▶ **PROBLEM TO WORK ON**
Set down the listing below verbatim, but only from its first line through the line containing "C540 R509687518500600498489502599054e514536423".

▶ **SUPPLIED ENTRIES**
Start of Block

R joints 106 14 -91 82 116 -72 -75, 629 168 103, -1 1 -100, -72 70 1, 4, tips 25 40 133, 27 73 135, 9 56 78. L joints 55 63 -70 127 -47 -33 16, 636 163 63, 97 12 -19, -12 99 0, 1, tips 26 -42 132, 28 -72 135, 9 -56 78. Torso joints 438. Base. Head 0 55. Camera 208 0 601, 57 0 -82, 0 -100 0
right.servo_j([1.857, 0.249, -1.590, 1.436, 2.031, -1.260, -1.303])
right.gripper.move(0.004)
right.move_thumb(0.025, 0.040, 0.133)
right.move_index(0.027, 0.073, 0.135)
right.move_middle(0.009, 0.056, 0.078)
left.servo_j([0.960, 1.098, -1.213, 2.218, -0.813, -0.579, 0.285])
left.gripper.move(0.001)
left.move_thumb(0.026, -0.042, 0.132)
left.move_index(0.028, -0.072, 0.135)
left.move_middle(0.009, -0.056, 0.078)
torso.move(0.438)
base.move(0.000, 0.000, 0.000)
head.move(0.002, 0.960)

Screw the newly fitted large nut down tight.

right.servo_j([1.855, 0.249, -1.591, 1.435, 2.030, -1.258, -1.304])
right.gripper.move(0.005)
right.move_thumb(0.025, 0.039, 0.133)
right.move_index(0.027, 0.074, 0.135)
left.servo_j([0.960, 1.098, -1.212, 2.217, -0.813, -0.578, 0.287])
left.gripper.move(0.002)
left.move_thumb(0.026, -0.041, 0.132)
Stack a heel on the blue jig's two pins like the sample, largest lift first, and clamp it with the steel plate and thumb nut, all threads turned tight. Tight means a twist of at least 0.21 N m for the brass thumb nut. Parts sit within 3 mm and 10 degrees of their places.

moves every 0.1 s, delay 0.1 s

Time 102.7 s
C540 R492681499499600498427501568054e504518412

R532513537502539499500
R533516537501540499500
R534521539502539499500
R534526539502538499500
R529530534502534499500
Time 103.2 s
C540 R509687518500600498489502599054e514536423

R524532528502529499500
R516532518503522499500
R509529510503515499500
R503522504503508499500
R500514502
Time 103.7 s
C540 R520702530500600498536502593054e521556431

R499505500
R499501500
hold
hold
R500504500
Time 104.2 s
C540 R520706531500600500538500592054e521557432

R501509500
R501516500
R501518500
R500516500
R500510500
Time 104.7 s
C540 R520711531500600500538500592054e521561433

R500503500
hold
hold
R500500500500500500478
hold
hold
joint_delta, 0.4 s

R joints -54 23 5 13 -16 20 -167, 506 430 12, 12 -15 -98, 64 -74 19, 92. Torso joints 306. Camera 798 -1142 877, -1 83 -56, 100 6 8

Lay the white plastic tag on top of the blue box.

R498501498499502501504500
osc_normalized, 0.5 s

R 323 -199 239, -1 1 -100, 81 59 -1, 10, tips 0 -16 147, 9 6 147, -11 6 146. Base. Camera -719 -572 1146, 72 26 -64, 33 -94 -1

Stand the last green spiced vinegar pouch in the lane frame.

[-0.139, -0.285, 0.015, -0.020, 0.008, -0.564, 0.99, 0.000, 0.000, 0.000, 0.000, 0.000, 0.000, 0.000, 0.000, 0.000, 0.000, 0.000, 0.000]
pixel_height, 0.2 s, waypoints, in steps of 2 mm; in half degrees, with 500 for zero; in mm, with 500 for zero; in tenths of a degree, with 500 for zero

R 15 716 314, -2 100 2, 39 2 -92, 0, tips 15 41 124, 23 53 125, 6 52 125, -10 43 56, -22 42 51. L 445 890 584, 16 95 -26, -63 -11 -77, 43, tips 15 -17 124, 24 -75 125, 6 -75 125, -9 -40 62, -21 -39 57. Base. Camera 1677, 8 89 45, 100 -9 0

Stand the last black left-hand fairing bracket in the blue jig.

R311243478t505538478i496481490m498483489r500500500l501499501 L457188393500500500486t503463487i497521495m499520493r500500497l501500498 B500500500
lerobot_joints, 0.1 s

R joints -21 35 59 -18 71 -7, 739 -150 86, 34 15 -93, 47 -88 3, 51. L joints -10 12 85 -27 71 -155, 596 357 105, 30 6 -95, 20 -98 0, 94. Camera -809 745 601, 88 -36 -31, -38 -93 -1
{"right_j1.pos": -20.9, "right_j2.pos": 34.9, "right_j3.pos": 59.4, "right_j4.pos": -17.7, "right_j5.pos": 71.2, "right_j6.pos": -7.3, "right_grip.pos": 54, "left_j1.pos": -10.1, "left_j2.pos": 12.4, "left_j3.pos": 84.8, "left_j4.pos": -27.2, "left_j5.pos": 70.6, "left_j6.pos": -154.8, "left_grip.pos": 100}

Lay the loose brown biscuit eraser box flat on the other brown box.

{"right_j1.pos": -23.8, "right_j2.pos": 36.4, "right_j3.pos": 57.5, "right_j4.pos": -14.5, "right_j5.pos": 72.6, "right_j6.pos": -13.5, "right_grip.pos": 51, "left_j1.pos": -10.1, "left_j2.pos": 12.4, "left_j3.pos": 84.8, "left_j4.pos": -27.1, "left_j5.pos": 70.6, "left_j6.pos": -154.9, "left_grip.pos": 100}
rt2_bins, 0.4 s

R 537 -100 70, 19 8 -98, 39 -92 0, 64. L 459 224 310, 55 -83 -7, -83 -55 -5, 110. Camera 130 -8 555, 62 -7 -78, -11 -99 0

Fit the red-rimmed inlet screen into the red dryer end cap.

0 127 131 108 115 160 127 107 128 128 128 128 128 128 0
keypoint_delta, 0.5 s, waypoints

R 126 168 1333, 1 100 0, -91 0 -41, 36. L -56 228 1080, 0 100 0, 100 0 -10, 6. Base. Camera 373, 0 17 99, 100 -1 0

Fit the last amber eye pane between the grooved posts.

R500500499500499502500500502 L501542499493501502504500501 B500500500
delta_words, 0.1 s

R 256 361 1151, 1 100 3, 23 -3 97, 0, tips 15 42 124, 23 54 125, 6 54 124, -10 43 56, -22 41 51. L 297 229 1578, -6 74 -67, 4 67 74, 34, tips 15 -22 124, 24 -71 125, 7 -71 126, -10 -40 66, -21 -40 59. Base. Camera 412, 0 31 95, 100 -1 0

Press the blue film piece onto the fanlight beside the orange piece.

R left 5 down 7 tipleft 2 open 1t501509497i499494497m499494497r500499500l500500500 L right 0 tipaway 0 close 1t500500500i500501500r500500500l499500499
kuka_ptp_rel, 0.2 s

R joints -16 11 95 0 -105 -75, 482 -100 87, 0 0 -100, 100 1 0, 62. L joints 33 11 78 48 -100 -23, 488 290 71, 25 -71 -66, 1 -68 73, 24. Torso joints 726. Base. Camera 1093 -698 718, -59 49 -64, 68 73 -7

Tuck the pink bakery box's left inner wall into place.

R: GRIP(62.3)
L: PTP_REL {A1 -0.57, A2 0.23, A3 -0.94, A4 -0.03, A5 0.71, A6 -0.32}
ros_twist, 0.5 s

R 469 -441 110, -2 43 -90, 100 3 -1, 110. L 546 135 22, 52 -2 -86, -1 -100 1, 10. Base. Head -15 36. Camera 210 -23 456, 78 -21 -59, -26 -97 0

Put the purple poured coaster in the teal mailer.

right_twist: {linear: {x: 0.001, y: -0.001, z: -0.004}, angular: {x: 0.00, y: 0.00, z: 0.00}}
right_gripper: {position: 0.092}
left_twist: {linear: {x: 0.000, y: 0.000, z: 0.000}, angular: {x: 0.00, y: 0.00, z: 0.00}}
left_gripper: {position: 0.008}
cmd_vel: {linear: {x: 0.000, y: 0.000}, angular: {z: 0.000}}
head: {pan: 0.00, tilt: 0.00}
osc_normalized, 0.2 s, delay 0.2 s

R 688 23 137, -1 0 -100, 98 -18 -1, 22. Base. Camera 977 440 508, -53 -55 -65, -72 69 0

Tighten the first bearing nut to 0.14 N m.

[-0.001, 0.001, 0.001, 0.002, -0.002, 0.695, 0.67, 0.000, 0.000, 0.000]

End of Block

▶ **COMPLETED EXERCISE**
R joints 106 14 -91 82 116 -72 -75, 629 168 103, -1 1 -100, -72 70 1, 4, tips 25 40 133, 27 73 135, 9 56 78. L joints 55 63 -70 127 -47 -33 16, 636 163 63, 97 12 -19, -12 99 0, 1, tips 26 -42 132, 28 -72 135, 9 -56 78. Torso joints 438. Base. Head 0 55. Camera 208 0 601, 57 0 -82, 0 -100 0
right.servo_j([1.857, 0.249, -1.590, 1.436, 2.031, -1.260, -1.303])
right.gripper.move(0.004)
right.move_thumb(0.025, 0.040, 0.133)
right.move_index(0.027, 0.073, 0.135)
right.move_middle(0.009, 0.056, 0.078)
left.servo_j([0.960, 1.098, -1.213, 2.218, -0.813, -0.579, 0.285])
left.gripper.move(0.001)
left.move_thumb(0.026, -0.042, 0.132)
left.move_index(0.028, -0.072, 0.135)
left.move_middle(0.009, -0.056, 0.078)
torso.move(0.438)
base.move(0.000, 0.000, 0.000)
head.move(0.002, 0.960)

Screw the newly fitted large nut down tight.

right.servo_j([1.855, 0.249, -1.591, 1.435, 2.030, -1.258, -1.304])
right.gripper.move(0.005)
right.move_thumb(0.025, 0.039, 0.133)
right.move_index(0.027, 0.074, 0.135)
left.servo_j([0.960, 1.098, -1.212, 2.217, -0.813, -0.578, 0.287])
left.gripper.move(0.002)
left.move_thumb(0.026, -0.041, 0.132)
Stack a heel on the blue jig's two pins like the sample, largest lift first, and clamp it with the steel plate and thumb nut, all threads turned tight. Tight means a twist of at least 0.21 N m for the brass thumb nut. Parts sit within 3 mm and 10 degrees of their places.

moves every 0.1 s, delay 0.1 s

Time 102.7 s
C540 R492681499499600498427501568054e504518412

R532513537502539499500
R533516537501540499500
R534521539502539499500
R534526539502538499500
R529530534502534499500
Time 103.2 s
C540 R509687518500600498489502599054e514536423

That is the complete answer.